Date: Fri, 05 Apr 2024 15:12:36 -0500 [thread overview]
Message-ID: <3ca40b8dbe355722daa999f9e7fb0e4fcbe51d53.camel@linux.intel.com> (raw)
In-Reply-To: <f59789265e79701d021ecc45bc50252d8d2a5981.1710969449.git.andre.glover@linux.intel.com>
Hi Andre,
Some comments inline below...
On Thu, 2024-03-28 at 10:44 -0700, Andre Glover wrote:
> The 'canned' compression mode implements a compression scheme that uses
> statically-defined customized Huffman tables. Since the Deflate block
> header is a constant, it is not stored with the compressed data. The
> Huffman tables used were generated from statistics derived from swapped
> 4KB pages of SPEC CPU17 workloads. Canned mode provides better compression
> than using the Deflate standard's (RFC-1951) "fixed" tables and better
> latencies than dynamic compression.
>
> Compressing a data set of 4300 4KB pages sampled from SPEC CPU17 workloads
> produces a compression ratio of 2.88 for IAA canned compression and 2.69
> for IAA fixed compression, which is a 7% improvement.
>
> Either 'fixed' or 'canned' modes can be chosen as the mode to be used
> by crypto facilities by selecting the corresponding algorithm. For
> example, to use IAA fixed mode in zswap:
>
> echo deflate-iaa > /sys/module/zswap/parameters/compressor
>
> To choose 'canned' mode:
>
> echo deflate-iaa-canned > /sys/module/zswap/parameters/compressor
>
> [ Based on work originally by George Powley, Jing Lin and Kyung Min
> Park ]
>
> Signed-off-by: Tom Zanussi <tom.zanussi@linux.intel.com>
> Signed-off-by: Andre Glover <andre.glover@linux.intel.com>
> ---
> .../driver-api/crypto/iaa/iaa-crypto.rst | 15 +-
> crypto/testmgr.c | 10 +
> crypto/testmgr.h | 72 +++++
> drivers/crypto/intel/iaa/Kconfig | 1 +
> drivers/crypto/intel/iaa/Makefile | 2 +-
> drivers/crypto/intel/iaa/iaa_crypto.h | 38 +++
> .../crypto/intel/iaa/iaa_crypto_comp_canned.c | 116 ++++++++
> .../crypto/intel/iaa/iaa_crypto_comp_fixed.c | 1 +
> drivers/crypto/intel/iaa/iaa_crypto_main.c | 271 ++++++++++++++++--
> 9 files changed, 500 insertions(+), 26 deletions(-)
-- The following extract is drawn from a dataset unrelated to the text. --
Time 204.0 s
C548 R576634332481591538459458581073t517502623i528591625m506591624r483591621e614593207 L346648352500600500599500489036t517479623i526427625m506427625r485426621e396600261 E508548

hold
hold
> create mode 100644 drivers/crypto/intel/iaa/iaa_crypto_comp_canned.c
>
> diff --git a/Documentation/driver-api/crypto/iaa/iaa-crypto.rst b/Documentation/driver-api/crypto/iaa/iaa-crypto.rst
> index 7b28aef39ba0..b64bd780ad87 100644
> --- a/Documentation/driver-api/crypto/iaa/iaa-crypto.rst
> +++ b/Documentation/driver-api/crypto/iaa/iaa-crypto.rst
> @@ -30,8 +30,8 @@ algorithm::
> This will tell zswap to use the IAA 'fixed' compression mode for all
> compresses and decompresses.
>
> -Currently, there is only one compression modes available, 'fixed'
> -mode.
> +Currently, two compression modes are available to all IAA hardware,
> +'canned' and 'fixed' modes.
>
> The 'fixed' compression mode implements the compression scheme
> specified by RFC 1951 and is given the crypto algorithm name
> @@ -42,6 +42,17 @@ which allows for a window of up to 32k. Because of this limitation,
> the IAA fixed mode deflate algorithm is given its own algorithm name
> rather than simply 'deflate').
>
> +The 'canned' compression mode implements a good general-purpose
> +compression scheme whose tables were generated from statistics derived
> +from a wide variety of SPEC17 workloads. It provides much better
> +overall characteristics than the existing deflate-1951 tables
> +implemented by 'fixed'. 'Canned' mode is implemented by the
> +'deflate-iaa-canned' crypto algorithm.::
The double colon here isn't necessary.
> +
> +A zswap device can select the IAA 'canned' mode represented by
> +selecting the 'deflate-iaa-canned' crypto compression algorithm::
> +
> + # echo deflate-iaa-canned > /sys/module/zswap/parameters/compressor
>
> Config options and other setup
> ==============================
> diff --git a/crypto/testmgr.c b/crypto/testmgr.c
> index 94fd9ceef207..8981e8fb220b 100644
> --- a/crypto/testmgr.c
> +++ b/crypto/testmgr.c
> @@ -4806,6 +4806,16 @@ static const struct alg_test_desc alg_test_descs[] = {
> .decomp = __VECS(deflate_decomp_tv_template)
> }
> }
> + }, {
> + .alg = "deflate-iaa-canned",
> + .test = alg_test_comp,
> + .fips_allowed = 1,
> + .suite = {
> + .comp = {
> + .comp = __VECS(deflate_iaa_canned_comp_tv_template),
> + .decomp = __VECS(deflate_iaa_canned_decomp_tv_template)
> + }
> + }
> }, {
> .alg = "deflate-scomp-canned",
> .test = alg_test_comp,
> diff --git a/crypto/testmgr.h b/crypto/testmgr.h
> index 38c4c96e11e2..c79ba30c2194 100644
> --- a/crypto/testmgr.h
> +++ b/crypto/testmgr.h
> @@ -34526,6 +34526,78 @@ static const struct comp_testvec deflate_decomp_tv_template[] = {
> },
> };
>
> +static const struct comp_testvec deflate_iaa_canned_comp_tv_template[] = {
> + {
> + .inlen = 70,
> + .outlen = 37,
> + .input = "Join us now and share the software "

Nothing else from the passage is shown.